Imagen vía: Martin Specht
En 1992, llegó a mi casa una chica de unos 15 años aproximadamente, para ayudar en las tareas de limpieza, su nombre lo omitiré por razones de seguridad.
Conocerla a ella fue una gran experiencia, hasta sentía que era mi hermana mayor, era muy graciosa, oficiosa y creativa, se la pasaba peinándome y vistiéndome (mis muñecas corrieron la misma suerte) y los empleados que en ese entonces laboraban para mi papá la hostigaban con sus piropos e indirectas, tenía ese “no sé qué” que causaba atracción a los cipotes de su edad y también a los problemas. La llevó una amiga de mi mamá, al parecer había escapado de su casa, o pasaba algunos problemas y necesitaba trabajo y alguien que quisiera ocuparse de ella.
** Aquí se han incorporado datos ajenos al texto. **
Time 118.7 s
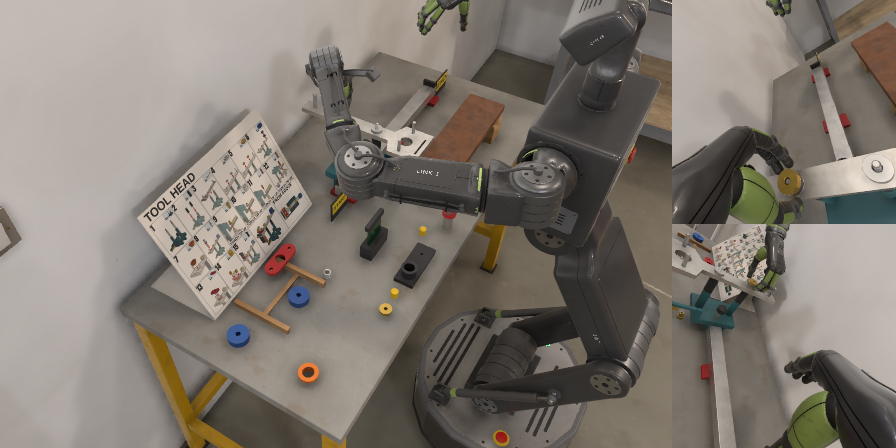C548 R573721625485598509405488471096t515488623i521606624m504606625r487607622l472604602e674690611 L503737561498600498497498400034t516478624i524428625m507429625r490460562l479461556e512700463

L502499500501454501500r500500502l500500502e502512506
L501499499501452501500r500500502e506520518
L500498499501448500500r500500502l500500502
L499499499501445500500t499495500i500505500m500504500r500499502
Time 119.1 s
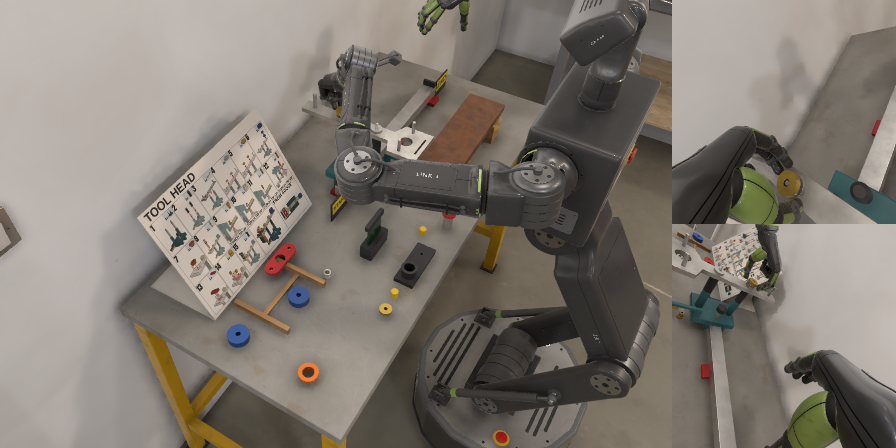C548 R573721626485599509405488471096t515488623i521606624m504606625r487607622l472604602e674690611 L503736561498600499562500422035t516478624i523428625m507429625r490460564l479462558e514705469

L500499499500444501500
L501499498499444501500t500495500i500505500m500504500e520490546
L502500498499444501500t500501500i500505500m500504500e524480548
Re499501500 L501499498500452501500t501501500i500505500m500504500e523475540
Mi mamá, en ese afán de ayudarla, le consultó a mi papá y él accedió a tenderle una mano. Casi desde el instante que llegó le asignaron sus tareas y responsabilidades, y la aceptaron con una condición: Regresar a la escuela. A regañadientes aceptó, e inmediatamente la matricularon en horario nocturno y en educación acelerada, porque se había quedado más o menos en quinto grado y a esa edad ya debía estar por lo menos en tercer ciclo. Trabajó muy duro, era una empleada ejemplar, hasta que un día alguien llegó al negocio de mi papá y le dijo que tuviera cuidado, porque la habían visto con pandilleros y posiblemente ella integraba una mara o quería entrar. Mis padres alarmados, porque ella nos sacaba a la calle y nos llevaba al colegio, pensaron no solo en el riesgo que conllevaba para nosotros, sino para ella, y decidieron interrogarla y preguntarle qué era lo que necesitaba, dónde estaban sus padres (porque desde que llegó no quería decir nada), si había algo que le faltara y declinó responder.
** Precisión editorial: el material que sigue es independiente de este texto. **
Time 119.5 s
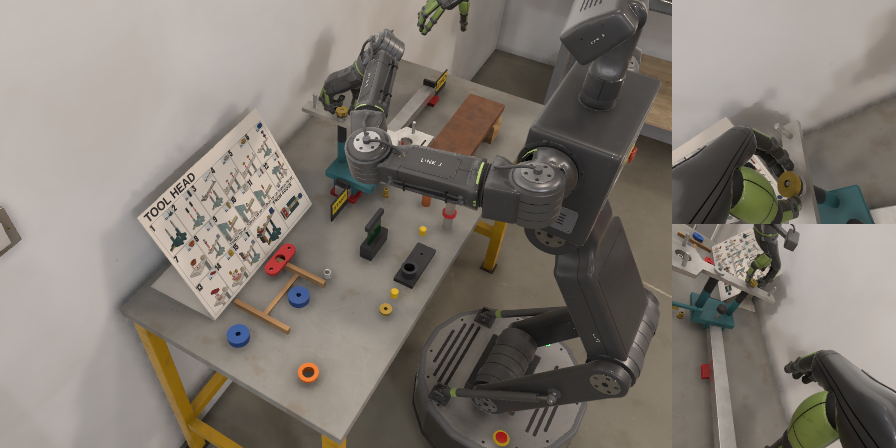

Averiguando con amigos y vecinos dimos con su familia, para nuestra sorpresa vivían no muy lejos de nuestra casa, y tenían una buena vida, sin embargo la madre de ella se había divorciado y casado con otro hombre, y ese cambio afectó en gran manera a la chica, al grado que terminó huyendo y su madre no hizo el intento de buscarla ni tratar de ayudarle a superar sus problemas. Frustrados porque su familia no quiso afrontar el problema, mis padres trataron de ayudarla, pero los consejos funcionaron como psicología inversa, y un día no regresó de la escuela a la hora que debía, apareció casi entrada la medianoche, completamente sucia y golpeada, que puedo decir con frescura, que recuerdo perfectamente su cartera negra favorita, totalmente rota y polvosa. Había ocurrido lo que tanto temíamos: Ya era pandillera. Una semana después, por voluntad propia se retiró de la escuela y también de nuestro hogar, sabía el peligro que corríamos si ella se quedaba.
Habrán pasado unos 6 años desde la última vez que mi madre la vio, vendiendo en una acera de Cojutepeque, demacrada, con 4 hijos (no estoy segura si 3) y con marcas en las manos, como si hubiese intentado borrar esos tatuajes que destruyeron su vida. Lamentablemente.
Mi comentario personal al respecto es, que estoy segura que si su familia la hubiera apoyado y si también ella hubiera puesto de su parte hoy sería una gran ciudadana, tal vez tuviera un trabajo digno y quién sabe, quizás tendría su carrera profesional porque mis papás así lo habrían querido. Una lástima porque hasta el día de hoy, en nuestra mesa sigue siendo tema de conversación esa juventud truncada.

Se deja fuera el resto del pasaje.